The time elapsed in the second call is lower and made me guess that it's only because processor optimization. The function is called twice from the beginning.

What's the real reason behind this output? Is it possible to continue the iteration from the point at which we ended in the first call?

Edit:

Now I see that my example isn't good enough. Suppose we have a very complex and time consuming operation in the GetNaturalNumbers() function. I was expecting for the second call to start the enumeration from the 10000000'th element and not need to calculate all of it once again. I expected a significant performance improvement in the second call.


Another example:

Imagine a book with many pages, in which you don't want to get all of the pages at once, but only the amount that the reader needs. When the reader turns the page we would get it without having to calculate all the previous ones.

Upvotes: 3

Views: 927

Answers (4)

Mark Cilia Vincenti
Mark Cilia Vincenti

Reputation: 1614

You can create your own ElementAt extension method instead. It's an improvement over @DavidG's answer.

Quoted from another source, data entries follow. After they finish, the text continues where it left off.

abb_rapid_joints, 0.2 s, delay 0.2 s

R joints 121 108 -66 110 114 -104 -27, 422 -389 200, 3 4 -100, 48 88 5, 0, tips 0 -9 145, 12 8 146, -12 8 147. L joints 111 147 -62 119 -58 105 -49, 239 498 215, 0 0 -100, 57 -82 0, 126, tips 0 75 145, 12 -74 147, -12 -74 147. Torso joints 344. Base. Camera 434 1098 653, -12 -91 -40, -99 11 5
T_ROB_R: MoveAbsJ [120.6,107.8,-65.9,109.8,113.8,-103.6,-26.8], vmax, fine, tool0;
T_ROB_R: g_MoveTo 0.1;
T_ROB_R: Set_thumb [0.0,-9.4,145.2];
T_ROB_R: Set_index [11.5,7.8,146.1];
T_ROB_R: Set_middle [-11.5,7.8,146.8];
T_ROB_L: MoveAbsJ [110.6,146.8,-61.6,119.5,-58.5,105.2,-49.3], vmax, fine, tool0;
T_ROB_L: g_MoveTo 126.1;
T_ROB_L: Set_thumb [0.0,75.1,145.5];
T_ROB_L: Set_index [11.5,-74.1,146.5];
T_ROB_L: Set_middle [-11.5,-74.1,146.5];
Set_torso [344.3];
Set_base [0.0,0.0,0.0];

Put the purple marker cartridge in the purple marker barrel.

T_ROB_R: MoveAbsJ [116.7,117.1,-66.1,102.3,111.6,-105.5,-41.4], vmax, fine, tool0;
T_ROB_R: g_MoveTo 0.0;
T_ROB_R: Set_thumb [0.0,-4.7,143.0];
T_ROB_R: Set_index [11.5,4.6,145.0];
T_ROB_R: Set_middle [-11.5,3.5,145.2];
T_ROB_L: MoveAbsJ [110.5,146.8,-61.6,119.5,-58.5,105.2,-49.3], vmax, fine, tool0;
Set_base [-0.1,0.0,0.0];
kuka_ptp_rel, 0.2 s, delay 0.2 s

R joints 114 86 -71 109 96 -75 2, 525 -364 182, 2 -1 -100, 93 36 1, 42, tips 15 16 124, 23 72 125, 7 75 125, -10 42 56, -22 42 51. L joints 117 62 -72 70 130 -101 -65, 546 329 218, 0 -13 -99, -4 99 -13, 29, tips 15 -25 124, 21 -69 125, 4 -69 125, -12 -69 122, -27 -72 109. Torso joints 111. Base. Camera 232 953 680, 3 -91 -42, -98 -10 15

static class IEnumerableExtension
{
    public static T ElementAtRetainPos<T>(this IEnumerable<T> source, EnumeratorWithPos<T> enumeratorWithPos, int elementToFind)
    {
        if (elementToFind < enumeratorWithPos.EnumeratorPosition)
        {
            enumeratorWithPos.Enumerator = source.GetEnumerator();
        }
        for (var i = enumeratorWithPos.EnumeratorPosition; i < elementToFind; i++)
        {
            enumeratorWithPos.Enumerator.MoveNext();
        }
        enumeratorWithPos.EnumeratorPosition = elementToFind;
        return enumeratorWithPos.Enumerator.Current;
    }

    public static EnumeratorWithPos<T> GetEnumeratorWithPos<T>(this IEnumerable<T> source)
    {
        return new EnumeratorWithPos<T>()
        {
            Enumerator = source.GetEnumerator()
        };
    }
}

public class EnumeratorWithPos<T> : IDisposable
{
    private IEnumerator<T> enumerator;

    public IEnumerator<T> Enumerator
    {
        get
        {
            return enumerator;
        }
        set
        {
            enumerator = value;
            EnumeratorPosition = -1;
        }
    }
    public int EnumeratorPosition { get; set; }

    public void Dispose()
    {
        Enumerator.Dispose();
    }
}

How to use:

public static void Main()
{
    var naturalNumbers = GetNaturalNumbers();
    using (var enumeratorWithPos = naturalNumbers.GetEnumeratorWithPos())
    {
        var executionTime = GetExecutionTime(() => naturalNumbers.ElementAtRetainPos(enumeratorWithPos, 10000000));
        Console.WriteLine($"Time elapsed: {executionTime}");

        executionTime = GetExecutionTime(() => naturalNumbers.ElementAtRetainPos(enumeratorWithPos, 10000001));
        Console.WriteLine($"Time elapsed: {executionTime}");

        // force reset of enumerator by moving back to the previous
        executionTime = GetExecutionTime(() => naturalNumbers.ElementAtRetainPos(enumeratorWithPos, 10000001));
        Console.WriteLine($"Time elapsed: {executionTime}");
    }
}

public static IEnumerable<int> GetNaturalNumbers()
{
    Console.WriteLine("Running GetNaturalNumbers() from the beginning");
    for(int value = 0;; value++)
    {
        yield return value;
    }
}

public static System.TimeSpan GetExecutionTime(Action action)
{
    var stopwatch = Stopwatch.StartNew();

    action();

    stopwatch.Stop();
    return stopwatch.Elapsed;
}

First time it takes 00:00:00.1565686

Second request takes 00:00:00.0001373

Upvotes: 0

Gy&#246;rgy Kőszeg
Gy&#246;rgy Kőszeg

Reputation: 18013

Each ElementAt calls are independent ones. All IEnumerable extension methods are implemented so that they obtain a new enumerator.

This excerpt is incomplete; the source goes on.